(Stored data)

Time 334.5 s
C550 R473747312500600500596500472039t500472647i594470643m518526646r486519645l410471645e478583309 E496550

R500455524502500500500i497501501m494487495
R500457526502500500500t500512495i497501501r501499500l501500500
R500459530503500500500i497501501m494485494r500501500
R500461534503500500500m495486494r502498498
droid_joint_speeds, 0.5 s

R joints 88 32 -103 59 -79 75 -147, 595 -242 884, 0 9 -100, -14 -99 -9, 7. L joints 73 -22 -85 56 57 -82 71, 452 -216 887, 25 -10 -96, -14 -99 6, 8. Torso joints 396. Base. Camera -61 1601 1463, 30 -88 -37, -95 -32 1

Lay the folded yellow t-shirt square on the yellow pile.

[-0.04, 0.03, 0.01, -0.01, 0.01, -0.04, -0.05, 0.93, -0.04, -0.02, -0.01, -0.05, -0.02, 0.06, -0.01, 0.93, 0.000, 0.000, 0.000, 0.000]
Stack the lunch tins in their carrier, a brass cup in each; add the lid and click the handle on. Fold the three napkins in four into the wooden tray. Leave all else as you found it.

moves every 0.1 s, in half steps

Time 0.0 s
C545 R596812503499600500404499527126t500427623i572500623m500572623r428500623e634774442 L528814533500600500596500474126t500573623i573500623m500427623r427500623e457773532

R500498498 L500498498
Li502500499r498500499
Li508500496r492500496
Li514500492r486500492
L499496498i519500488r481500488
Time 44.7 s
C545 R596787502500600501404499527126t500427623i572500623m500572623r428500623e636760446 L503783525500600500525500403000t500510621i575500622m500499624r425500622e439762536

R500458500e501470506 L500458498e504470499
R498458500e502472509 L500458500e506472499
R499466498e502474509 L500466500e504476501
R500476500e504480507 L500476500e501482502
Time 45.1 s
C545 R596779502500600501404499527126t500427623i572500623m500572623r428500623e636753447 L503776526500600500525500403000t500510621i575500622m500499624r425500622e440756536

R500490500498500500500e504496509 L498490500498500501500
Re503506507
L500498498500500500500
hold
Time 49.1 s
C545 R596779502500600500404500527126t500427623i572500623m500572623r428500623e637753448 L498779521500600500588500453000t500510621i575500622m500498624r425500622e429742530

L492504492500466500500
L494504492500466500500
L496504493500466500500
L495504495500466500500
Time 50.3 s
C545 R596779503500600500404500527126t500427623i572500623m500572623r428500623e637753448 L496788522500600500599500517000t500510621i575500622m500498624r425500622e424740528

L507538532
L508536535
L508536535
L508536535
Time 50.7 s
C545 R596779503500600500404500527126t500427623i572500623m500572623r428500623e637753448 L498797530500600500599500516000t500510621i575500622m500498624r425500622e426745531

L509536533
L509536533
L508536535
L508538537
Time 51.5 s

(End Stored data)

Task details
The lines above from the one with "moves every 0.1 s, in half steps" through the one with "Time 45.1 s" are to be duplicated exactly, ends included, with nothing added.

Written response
moves every 0.1 s, in half steps

Time 0.0 s
C545 R596812503499600500404499527126t500427623i572500623m500572623r428500623e634774442 L528814533500600500596500474126t500573623i573500623m500427623r427500623e457773532

R500498498 L500498498
Li502500499r498500499
Li508500496r492500496
Li514500492r486500492
L499496498i519500488r481500488
Time 44.7 s
C545 R596787502500600501404499527126t500427623i572500623m500572623r428500623e636760446 L503783525500600500525500403000t500510621i575500622m500499624r425500622e439762536

R500458500e501470506 L500458498e504470499
R498458500e502472509 L500458500e506472499
R499466498e502474509 L500466500e504476501
R500476500e504480507 L500476500e501482502
Time 45.1 s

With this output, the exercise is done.